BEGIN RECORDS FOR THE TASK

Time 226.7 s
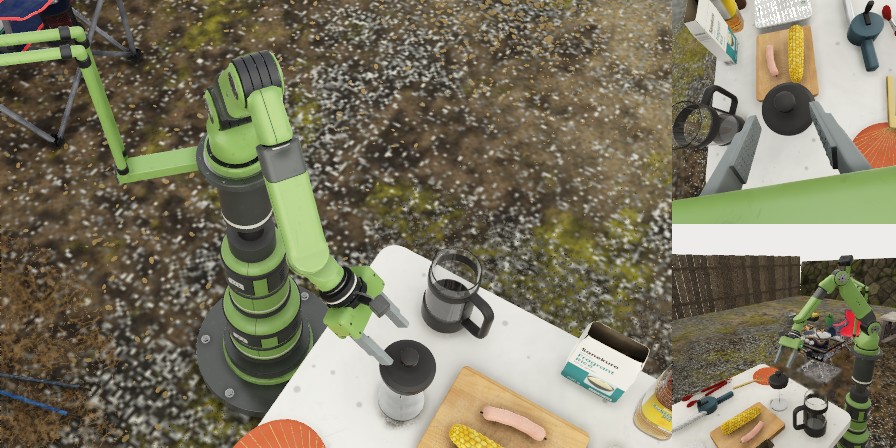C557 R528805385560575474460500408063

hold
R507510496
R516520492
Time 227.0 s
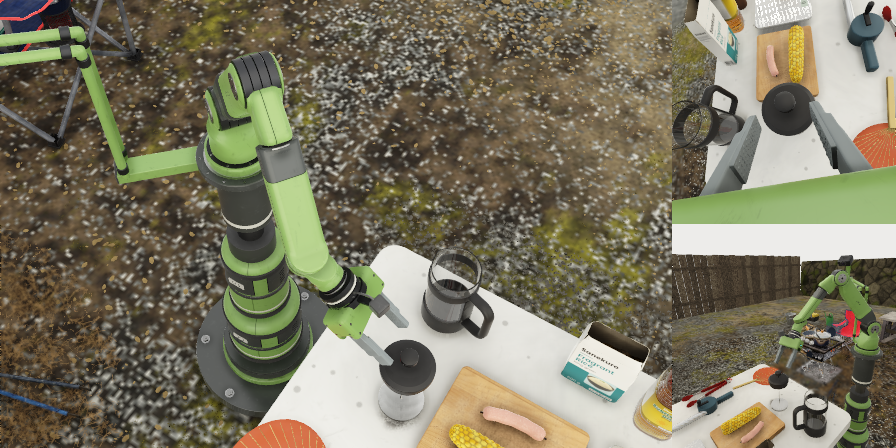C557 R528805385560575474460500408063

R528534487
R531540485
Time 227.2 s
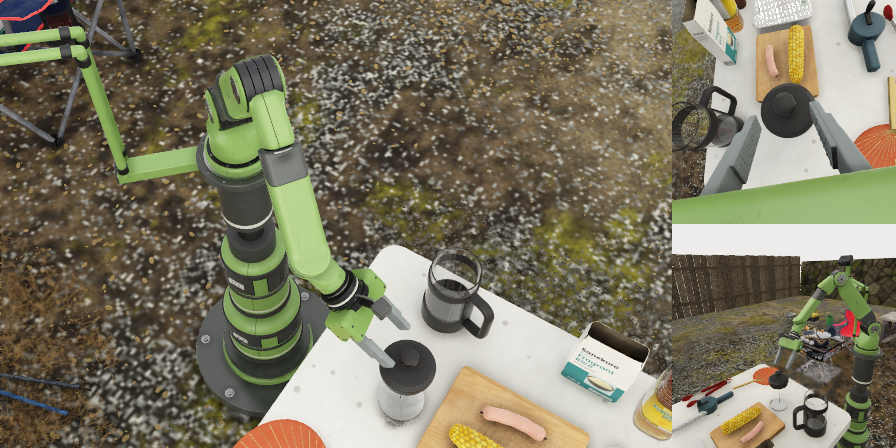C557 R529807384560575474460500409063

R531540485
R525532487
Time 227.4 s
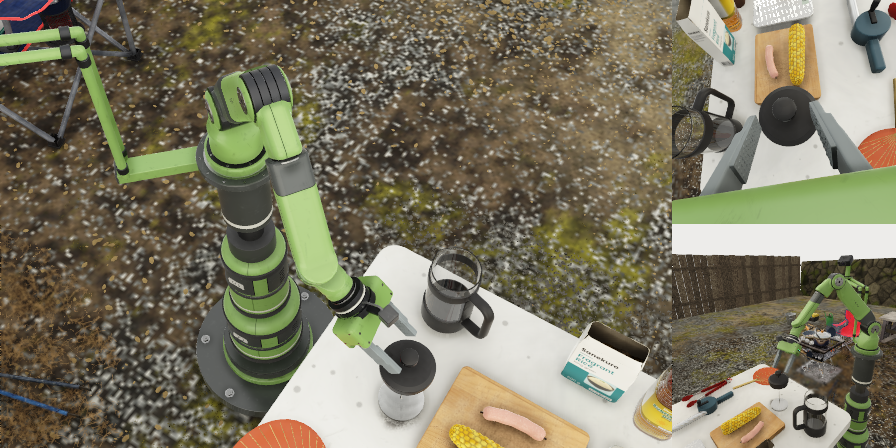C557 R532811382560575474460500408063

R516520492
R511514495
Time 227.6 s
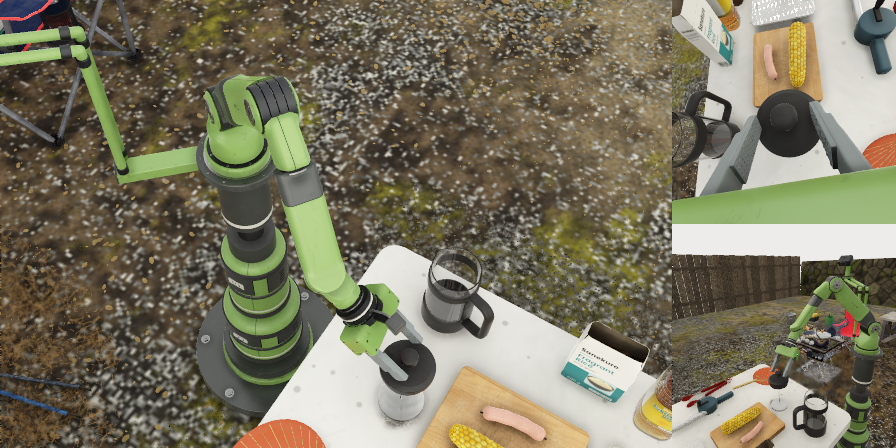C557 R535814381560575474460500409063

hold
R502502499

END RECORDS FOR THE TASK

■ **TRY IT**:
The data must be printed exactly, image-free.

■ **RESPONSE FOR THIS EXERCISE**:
Time 226.7 s
C557 R528805385560575474460500408063

hold
R507510496
R516520492
Time 227.0 s
C557 R528805385560575474460500408063

R528534487
R531540485
Time 227.2 s
C557 R529807384560575474460500409063

R531540485
R525532487
Time 227.4 s
C557 R532811382560575474460500408063

R516520492
R511514495
Time 227.6 s
C557 R535814381560575474460500409063

hold
R502502499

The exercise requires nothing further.